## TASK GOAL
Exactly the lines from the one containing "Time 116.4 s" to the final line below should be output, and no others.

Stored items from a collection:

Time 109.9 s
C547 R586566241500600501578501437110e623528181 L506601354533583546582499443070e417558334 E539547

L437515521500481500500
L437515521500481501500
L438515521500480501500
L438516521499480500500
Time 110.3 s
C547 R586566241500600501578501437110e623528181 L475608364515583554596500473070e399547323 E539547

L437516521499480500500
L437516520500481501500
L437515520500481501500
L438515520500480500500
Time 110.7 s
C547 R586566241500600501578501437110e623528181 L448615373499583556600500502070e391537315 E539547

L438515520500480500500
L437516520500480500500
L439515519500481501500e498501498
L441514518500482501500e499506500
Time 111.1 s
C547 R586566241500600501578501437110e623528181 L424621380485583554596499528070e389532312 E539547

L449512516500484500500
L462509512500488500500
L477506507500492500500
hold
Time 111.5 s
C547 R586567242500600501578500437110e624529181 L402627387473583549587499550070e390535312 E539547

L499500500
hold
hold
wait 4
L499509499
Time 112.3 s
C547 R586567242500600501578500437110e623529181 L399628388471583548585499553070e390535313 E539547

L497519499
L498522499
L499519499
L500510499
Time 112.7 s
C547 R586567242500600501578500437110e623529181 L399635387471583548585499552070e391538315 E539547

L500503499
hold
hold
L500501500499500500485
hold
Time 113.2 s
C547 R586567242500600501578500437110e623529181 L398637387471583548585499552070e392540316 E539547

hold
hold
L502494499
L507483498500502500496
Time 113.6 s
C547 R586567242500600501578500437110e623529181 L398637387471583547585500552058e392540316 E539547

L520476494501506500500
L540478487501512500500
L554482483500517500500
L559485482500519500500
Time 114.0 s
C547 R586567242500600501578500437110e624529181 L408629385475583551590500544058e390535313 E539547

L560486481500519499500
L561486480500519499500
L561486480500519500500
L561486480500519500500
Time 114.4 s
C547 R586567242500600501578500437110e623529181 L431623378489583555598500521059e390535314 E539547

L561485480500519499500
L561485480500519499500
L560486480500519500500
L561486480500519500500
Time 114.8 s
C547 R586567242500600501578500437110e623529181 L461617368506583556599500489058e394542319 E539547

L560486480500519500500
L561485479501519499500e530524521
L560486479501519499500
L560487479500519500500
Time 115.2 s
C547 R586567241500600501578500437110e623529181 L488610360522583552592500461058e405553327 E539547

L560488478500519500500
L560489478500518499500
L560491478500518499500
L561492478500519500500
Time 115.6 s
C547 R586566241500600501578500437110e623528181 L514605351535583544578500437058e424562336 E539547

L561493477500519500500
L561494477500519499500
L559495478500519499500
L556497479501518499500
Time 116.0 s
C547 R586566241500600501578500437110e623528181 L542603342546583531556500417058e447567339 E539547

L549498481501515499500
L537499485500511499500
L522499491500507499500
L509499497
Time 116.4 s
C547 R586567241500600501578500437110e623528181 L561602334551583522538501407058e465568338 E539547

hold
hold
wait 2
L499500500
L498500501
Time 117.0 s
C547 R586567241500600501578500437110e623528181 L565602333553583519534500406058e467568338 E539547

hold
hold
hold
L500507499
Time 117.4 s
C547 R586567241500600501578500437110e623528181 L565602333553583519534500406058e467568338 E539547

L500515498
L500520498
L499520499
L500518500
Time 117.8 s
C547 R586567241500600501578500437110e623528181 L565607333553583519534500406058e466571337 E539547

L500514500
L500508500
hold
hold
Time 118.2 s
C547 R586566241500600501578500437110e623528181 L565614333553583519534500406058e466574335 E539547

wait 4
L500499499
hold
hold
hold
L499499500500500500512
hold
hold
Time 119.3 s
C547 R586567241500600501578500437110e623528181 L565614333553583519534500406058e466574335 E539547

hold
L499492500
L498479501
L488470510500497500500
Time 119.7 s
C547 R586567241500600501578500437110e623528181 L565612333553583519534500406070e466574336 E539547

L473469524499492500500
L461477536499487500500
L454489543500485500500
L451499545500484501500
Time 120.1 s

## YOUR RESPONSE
Time 116.4 s
C547 R586567241500600501578500437110e623528181 L561602334551583522538501407058e465568338 E539547

hold
hold
wait 2
L499500500
L498500501
Time 117.0 s
C547 R586567241500600501578500437110e623528181 L565602333553583519534500406058e467568338 E539547

hold
hold
hold
L500507499
Time 117.4 s
C547 R586567241500600501578500437110e623528181 L565602333553583519534500406058e467568338 E539547

L500515498
L500520498
L499520499
L500518500
Time 117.8 s
C547 R586567241500600501578500437110e623528181 L565607333553583519534500406058e466571337 E539547

L500514500
L500508500
hold
hold
Time 118.2 s
C547 R586566241500600501578500437110e623528181 L565614333553583519534500406058e466574335 E539547

wait 4
L500499499
hold
hold
hold
L499499500500500500512
hold
hold
Time 119.3 s
C547 R586567241500600501578500437110e623528181 L565614333553583519534500406058e466574335 E539547

hold
L499492500
L498479501
L488470510500497500500
Time 119.7 s
C547 R586567241500600501578500437110e623528181 L565612333553583519534500406070e466574336 E539547

L473469524499492500500
L461477536499487500500
L454489543500485500500
L451499545500484501500
Time 120.1 s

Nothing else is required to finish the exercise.